El viejo había empezado a toser varios años atrás, una tos seca y desagradable que había paliado con uno de aquellos remedios caseros que preparaban los mayores del pueblo. Paños calientes y una cucharada de este remedio, mano de santo, y mañana estarás como nuevo, Tomás, habían dicho las mujeres. Pero al viejo le costaba no toser, y se le veía más débil cada día que pasaba. Ya no se levantaba tan temprano como antes, y empezaba a faltar a las faenas del campo, dejando que sus hijos lle­varan el tractor y se preocuparan de la siembra. Había perdido a su mujer de joven, en un accidente mientras volvían de las viñas con el remolque cargado de uva, y los únicos que podían atender los problemas del viejo eran sus hijos, tan tercos y orgu­llosos como él mismo. Dos jóvenes fuertes, decididos, de pocas luces, que ya rebasaban la treintena y no habían encontrado mujer en el pueblo que quisiera estar con ellos.
Pronto se ausentó de la taberna, y no fueron pocos los que le echaron de menos para la partida de tute. Algunos, los más allegados, los que reían con ganas cuando Tomás contaba por enésima vez sus chistes apolillados y le perdonaban cuando no busca el cante en la partida, acudieron a su casa sólo para comprobar que, quisieran o no, el viejo se marchaba. Los hijos, car­comidos por el dolor de la pérdida y, al mismo tiempo, torturados por las labores del campo, apenas disponían de tiempo para pasarlo junto al lecho de su padre moribundo. Los amigos inventaron excusas y arguyeron disculpas, y pocos fueron los que acudieron a su casa a preguntar por su estado. Así pasó Tomás los últimos días de su vida, solo y enfermo, entre visitas del médico, que agitó la cabeza y apoyó la mano sobre el hombro de uno de los hijos al marcharse la última vez que pasó por el pueblo. A todos nos llegará, dijo el médico, y el hijo menor, de ojos azules y rostro aniñado, rompió en lágrimas y corrió hacia su cuarto, quizá para esconder su vergüenza por su debilidad, quizá para no ver la agonía del único hombre al que, a su manera, había querido.

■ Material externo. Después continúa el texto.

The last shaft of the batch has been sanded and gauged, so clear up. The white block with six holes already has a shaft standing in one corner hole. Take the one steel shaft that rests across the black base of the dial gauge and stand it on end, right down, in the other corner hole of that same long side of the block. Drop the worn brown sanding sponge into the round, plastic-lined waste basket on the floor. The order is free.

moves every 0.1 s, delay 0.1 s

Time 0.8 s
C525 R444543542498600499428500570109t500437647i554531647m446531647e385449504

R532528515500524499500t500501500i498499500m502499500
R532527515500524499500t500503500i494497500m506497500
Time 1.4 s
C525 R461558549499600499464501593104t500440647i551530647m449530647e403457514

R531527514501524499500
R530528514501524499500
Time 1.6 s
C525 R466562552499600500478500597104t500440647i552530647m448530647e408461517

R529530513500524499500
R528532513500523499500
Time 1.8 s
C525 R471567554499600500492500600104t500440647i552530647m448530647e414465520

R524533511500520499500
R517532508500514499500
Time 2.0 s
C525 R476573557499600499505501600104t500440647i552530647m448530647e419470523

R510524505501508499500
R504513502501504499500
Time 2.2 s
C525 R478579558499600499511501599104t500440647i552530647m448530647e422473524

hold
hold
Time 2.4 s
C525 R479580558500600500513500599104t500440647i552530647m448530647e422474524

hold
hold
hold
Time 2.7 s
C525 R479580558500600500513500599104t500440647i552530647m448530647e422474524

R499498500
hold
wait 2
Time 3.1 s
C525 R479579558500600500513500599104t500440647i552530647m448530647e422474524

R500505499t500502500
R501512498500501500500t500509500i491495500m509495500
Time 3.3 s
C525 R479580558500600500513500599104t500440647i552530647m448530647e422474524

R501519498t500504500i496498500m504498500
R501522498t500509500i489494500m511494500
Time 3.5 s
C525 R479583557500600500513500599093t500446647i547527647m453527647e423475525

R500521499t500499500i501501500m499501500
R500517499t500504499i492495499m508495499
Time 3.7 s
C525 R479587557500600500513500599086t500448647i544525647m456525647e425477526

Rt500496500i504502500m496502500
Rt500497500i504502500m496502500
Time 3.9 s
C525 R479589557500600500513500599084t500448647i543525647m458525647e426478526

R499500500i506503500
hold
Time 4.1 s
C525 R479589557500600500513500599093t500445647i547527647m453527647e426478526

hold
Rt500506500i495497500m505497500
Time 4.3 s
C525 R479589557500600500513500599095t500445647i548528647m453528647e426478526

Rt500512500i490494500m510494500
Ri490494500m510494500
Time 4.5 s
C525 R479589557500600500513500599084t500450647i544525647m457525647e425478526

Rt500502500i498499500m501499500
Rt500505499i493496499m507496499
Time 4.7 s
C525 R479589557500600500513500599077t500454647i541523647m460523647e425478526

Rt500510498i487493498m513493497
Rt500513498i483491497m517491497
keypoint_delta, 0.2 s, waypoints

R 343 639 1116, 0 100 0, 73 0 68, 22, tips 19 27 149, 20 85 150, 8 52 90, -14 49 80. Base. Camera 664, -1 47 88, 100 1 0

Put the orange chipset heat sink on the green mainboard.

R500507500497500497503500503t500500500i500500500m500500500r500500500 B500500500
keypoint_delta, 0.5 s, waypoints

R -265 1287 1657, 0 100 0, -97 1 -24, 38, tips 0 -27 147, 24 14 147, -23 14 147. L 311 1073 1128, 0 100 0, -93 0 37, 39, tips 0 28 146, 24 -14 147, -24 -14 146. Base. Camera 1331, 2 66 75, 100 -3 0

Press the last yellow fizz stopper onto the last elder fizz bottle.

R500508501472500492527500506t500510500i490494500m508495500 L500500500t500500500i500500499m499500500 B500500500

Quiso la mala fortuna que Gabriel estuviera allí el día que Tomas falleció, y fue mala fortuna, pues a él le tocó velar el cadáver hasta que el juez acudió desde Molino Blanco para cer­tificar la defunción. Vivían en un pueblo pequeño, de casas marchitas y calles sin asfaltar, en el que sólo perduraban los recuerdos y un puñado de familias voluntariosas, poco bagaje para permitirse sus propios jueces y sus propios médicos. El juez tardó un día entero en llegar, pues Tomás decidió abando­nar el mundo un domingo temprano. Me voy, me voy, había dicho, tomando la mano de Gabriel, que aquella mañana se había sentado junto a la cama en un taburete bajo.
Me voy, había dicho, pero quisiera volver.
Y Gabriel había sentido el valor premonitorio de sus pala­bras como una azada rasgando la piel y preparando el cuerpo para ser sembrado.


Cuánto tarda el tren, pensó Gabriel, y miró en dirección a Las Nieves, el pueblo que crecía al pie de las montañas como un alud de blancas rocas desperdigadas. Flotaba en el aire un olor extraño, un olor que embriagaba y al mismo tiempo revolvía el estómago. Gabriel creyó que se trataba del olor de la carne poco hecha. Quizá, en el interior de la estación, alguien estaba coci­nando. Quizá, si se acercaba hasta allí, quienquiera que fuese le convidaba a la comida y a un poco de vino. Cansado, pero hambriento al mismo tiempo, se levantó con esfuerzo del banco de piedra y arrastró sus pies hacia el interior de la esta­ción. Le dolía el brazo derecho, un dolor continuo que palpita­ba en su antebrazo, como el picotazo de un mosquito que se resiste a ser ignorado. Ignorándolo, entró en la estación.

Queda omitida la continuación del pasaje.